No one I knew who worked in journalism, or in publishing, or at left-wing weeklies, had heard of this company. In fact, if you told most people in my circle that you worked on Wall Street, they'd look at you as if you were suddenly speaking a foreign language, or had told them you were a Nazi sympathizer. Wall Street gave me my first inkling that there was another point of view. A Chilean executive explained, quite convincingly, why his country's dictatorship was preferable to Castro's Cuba, which he had been driven out of as a child. An intern in my department, the daughter of a Middle Eastern executive, told me what it was like to grow up sleeping in the hallway every night, a pillow over her head, to avoid the sound of mortar shells showering her native Beirut, and to see her beautiful city destroyed, building by building, before her 20th birthday.

I liked working for the international company, but left for mercenary reasons. The second Wall Street company I worked for put itself up for sale the day I was hired. Five thousand people, it announced, would be laid off after Christmas. The acquiring company would look each of us over, and decide who would stay and who would go. Though we knew we would probably be fired, we worked till midnight at a downtown printing press to get our company newsletter out on time. One of my co-workers was a 23-year-old, seven months pregnant with twins. "Maria's a real trooper," our boss said, because she could have got her doctor to send her on maternity leave at six months.

I remember eating with her in the cavernous Orwellian cafeteria in Two World Trade Center, at 10 p.m. on New Year's Eve. She was so ill I had to fetch her food, and looked so dreadful that I couldn't swallow my own. It was my last night with the company. I remember looking at Maria and thinking: this is no place for women. We got our newsletter out, and before dawn my co-worker gave birth to her twins, both dangerously underweight. She was so ill she doesn't remember any of this, or anything that happened over the next two days.

My next Wall Street job made me sick. I left when Anita Hill was hitting the scene, and in lieu of filing a lawsuit, took a little hush money. Before they'd give it to me they made me sign a piece of paper swearing never to tell what happened. The job wasn't all bad, though. During the Gulf War, my co-workers, Vietnam Vets all, would cluster in my office to listen to Desert Storm on my transistor, whose use was otherwise restricted to hourly stock market updates. They recalled their own battles, glory days or otherwise, and discussed artillery specifications and the pros and cons of various jet bombers.

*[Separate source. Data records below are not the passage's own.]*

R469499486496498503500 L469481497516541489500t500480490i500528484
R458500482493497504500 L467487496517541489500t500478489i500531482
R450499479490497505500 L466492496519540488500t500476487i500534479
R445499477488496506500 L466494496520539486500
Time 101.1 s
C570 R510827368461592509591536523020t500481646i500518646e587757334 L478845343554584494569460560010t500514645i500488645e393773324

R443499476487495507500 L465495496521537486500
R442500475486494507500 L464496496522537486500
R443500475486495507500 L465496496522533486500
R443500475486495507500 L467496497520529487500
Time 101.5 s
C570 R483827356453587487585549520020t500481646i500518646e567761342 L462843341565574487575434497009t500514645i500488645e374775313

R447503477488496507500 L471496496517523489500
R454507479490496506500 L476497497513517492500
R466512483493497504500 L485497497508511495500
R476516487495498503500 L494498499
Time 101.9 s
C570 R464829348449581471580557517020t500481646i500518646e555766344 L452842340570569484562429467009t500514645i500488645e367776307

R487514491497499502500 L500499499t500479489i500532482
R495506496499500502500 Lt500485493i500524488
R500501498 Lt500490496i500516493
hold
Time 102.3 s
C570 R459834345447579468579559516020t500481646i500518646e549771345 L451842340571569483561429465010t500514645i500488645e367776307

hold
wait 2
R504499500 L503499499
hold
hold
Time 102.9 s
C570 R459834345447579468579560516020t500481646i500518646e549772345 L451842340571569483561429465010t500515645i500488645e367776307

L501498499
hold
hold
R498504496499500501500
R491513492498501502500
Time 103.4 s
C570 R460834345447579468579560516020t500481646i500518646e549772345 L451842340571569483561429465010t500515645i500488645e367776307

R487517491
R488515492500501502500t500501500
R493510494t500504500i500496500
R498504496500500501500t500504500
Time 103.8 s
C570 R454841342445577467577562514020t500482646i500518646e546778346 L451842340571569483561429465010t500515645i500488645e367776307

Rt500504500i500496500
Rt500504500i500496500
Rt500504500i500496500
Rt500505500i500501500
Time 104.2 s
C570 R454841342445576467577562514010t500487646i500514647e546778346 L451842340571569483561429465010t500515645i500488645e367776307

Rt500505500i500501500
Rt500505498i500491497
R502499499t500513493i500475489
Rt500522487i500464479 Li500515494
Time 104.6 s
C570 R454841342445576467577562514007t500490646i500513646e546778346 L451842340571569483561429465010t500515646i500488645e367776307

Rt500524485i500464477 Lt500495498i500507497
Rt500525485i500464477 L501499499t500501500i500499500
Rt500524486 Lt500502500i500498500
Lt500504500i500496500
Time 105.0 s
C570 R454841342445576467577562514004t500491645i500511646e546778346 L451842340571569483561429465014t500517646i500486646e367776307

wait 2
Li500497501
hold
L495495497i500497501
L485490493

At our company, the enemy was internal --- surprise attacks from above, a side-effect of the prolonged bear market. When I was forced out my male colleagues considered me lucky: they were equally abused, cardiac disease was sweeping the building. But no one was accountable for their harassment, there was no legal classification, or protection. It was just business as usual.

When I left the third company, I swore I would never go downtown again. I felt like a wounded veteran, exempt from future service. This is how I always explain myself to people: when I was young, I ruined my health working on Wall Street. It was my own fault. I should have evaded the draft, I should never have gone down there.

There's a reason people avoid places like that. People who've worked there understand. They know about the 11-hour days, the 70-hour weeks, the two weeks' holiday a year. It takes a certain kind of person to stick out those conditions: people unafraid of risk or sacrifice in the name of company, capitalism, the American dream. I wasn't one of them. What I do know is that everyone in the World Trade Center, hard at work at 8.30 a.m., was already a warrior, long before any planes hit.